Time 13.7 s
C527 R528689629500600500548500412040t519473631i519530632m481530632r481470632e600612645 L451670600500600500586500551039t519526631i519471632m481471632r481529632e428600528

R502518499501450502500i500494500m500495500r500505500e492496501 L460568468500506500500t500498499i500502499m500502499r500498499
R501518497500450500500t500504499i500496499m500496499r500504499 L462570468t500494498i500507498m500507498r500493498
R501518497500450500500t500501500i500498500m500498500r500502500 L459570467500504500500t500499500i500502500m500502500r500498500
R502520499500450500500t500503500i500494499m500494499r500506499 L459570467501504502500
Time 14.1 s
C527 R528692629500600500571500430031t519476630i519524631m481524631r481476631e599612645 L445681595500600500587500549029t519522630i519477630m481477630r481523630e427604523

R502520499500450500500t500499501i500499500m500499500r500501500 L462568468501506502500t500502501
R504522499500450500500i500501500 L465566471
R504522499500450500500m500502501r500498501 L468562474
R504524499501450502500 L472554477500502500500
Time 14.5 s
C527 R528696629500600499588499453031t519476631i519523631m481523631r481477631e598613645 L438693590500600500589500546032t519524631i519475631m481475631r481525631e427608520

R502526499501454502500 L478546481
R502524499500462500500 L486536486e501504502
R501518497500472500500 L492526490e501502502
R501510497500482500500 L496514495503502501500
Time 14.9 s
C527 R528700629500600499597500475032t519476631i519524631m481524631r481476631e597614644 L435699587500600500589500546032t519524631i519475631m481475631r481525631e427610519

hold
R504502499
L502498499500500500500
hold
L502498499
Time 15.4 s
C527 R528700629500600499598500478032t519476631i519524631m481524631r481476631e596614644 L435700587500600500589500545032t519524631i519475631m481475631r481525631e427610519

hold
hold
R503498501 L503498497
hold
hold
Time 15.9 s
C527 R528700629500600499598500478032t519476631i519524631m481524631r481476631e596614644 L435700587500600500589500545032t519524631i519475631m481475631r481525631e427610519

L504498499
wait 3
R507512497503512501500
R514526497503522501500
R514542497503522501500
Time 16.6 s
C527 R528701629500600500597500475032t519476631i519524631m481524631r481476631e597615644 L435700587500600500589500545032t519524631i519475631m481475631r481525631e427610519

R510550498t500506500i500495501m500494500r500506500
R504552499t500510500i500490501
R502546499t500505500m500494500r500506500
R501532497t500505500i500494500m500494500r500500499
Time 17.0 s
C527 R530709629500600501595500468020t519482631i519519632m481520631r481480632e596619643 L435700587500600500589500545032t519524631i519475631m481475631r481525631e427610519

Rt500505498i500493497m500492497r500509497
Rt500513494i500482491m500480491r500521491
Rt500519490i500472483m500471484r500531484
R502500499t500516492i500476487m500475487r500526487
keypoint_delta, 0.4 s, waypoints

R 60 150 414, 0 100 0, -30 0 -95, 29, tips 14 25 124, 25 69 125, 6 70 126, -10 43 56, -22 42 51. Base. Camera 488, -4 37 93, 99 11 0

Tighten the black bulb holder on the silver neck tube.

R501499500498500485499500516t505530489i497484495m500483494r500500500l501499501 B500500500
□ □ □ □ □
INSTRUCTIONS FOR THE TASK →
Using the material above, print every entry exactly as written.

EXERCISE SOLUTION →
Time 13.7 s
C527 R528689629500600500548500412040t519473631i519530632m481530632r481470632e600612645 L451670600500600500586500551039t519526631i519471632m481471632r481529632e428600528

R502518499501450502500i500494500m500495500r500505500e492496501 L460568468500506500500t500498499i500502499m500502499r500498499
R501518497500450500500t500504499i500496499m500496499r500504499 L462570468t500494498i500507498m500507498r500493498
R501518497500450500500t500501500i500498500m500498500r500502500 L459570467500504500500t500499500i500502500m500502500r500498500
R502520499500450500500t500503500i500494499m500494499r500506499 L459570467501504502500
Time 14.1 s
C527 R528692629500600500571500430031t519476630i519524631m481524631r481476631e599612645 L445681595500600500587500549029t519522630i519477630m481477630r481523630e427604523

R502520499500450500500t500499501i500499500m500499500r500501500 L462568468501506502500t500502501
R504522499500450500500i500501500 L465566471
R504522499500450500500m500502501r500498501 L468562474
R504524499501450502500 L472554477500502500500
Time 14.5 s
C527 R528696629500600499588499453031t519476631i519523631m481523631r481477631e598613645 L438693590500600500589500546032t519524631i519475631m481475631r481525631e427608520

R502526499501454502500 L478546481
R502524499500462500500 L486536486e501504502
R501518497500472500500 L492526490e501502502
R501510497500482500500 L496514495503502501500
Time 14.9 s
C527 R528700629500600499597500475032t519476631i519524631m481524631r481476631e597614644 L435699587500600500589500546032t519524631i519475631m481475631r481525631e427610519

hold
R504502499
L502498499500500500500
hold
L502498499
Time 15.4 s
C527 R528700629500600499598500478032t519476631i519524631m481524631r481476631e596614644 L435700587500600500589500545032t519524631i519475631m481475631r481525631e427610519

hold
hold
R503498501 L503498497
hold
hold
Time 15.9 s
C527 R528700629500600499598500478032t519476631i519524631m481524631r481476631e596614644 L435700587500600500589500545032t519524631i519475631m481475631r481525631e427610519

L504498499
wait 3
R507512497503512501500
R514526497503522501500
R514542497503522501500
Time 16.6 s
C527 R528701629500600500597500475032t519476631i519524631m481524631r481476631e597615644 L435700587500600500589500545032t519524631i519475631m481475631r481525631e427610519

R510550498t500506500i500495501m500494500r500506500
R504552499t500510500i500490501
R502546499t500505500m500494500r500506500
R501532497t500505500i500494500m500494500r500500499
Time 17.0 s
C527 R530709629500600501595500468020t519482631i519519632m481520631r481480632e596619643 L435700587500600500589500545032t519524631i519475631m481475631r481525631e427610519

Rt500505498i500493497m500492497r500509497
Rt500513494i500482491m500480491r500521491
Rt500519490i500472483m500471484r500531484
R502500499t500516492i500476487m500475487r500526487
keypoint_delta, 0.4 s, waypoints

R 60 150 414, 0 100 0, -30 0 -95, 29, tips 14 25 124, 25 69 125, 6 70 126, -10 43 56, -22 42 51. Base. Camera 488, -4 37 93, 99 11 0

Tighten the black bulb holder on the silver neck tube.

R501499500498500485499500516t505530489i497484495m500483494r500500500l501499501 B500500500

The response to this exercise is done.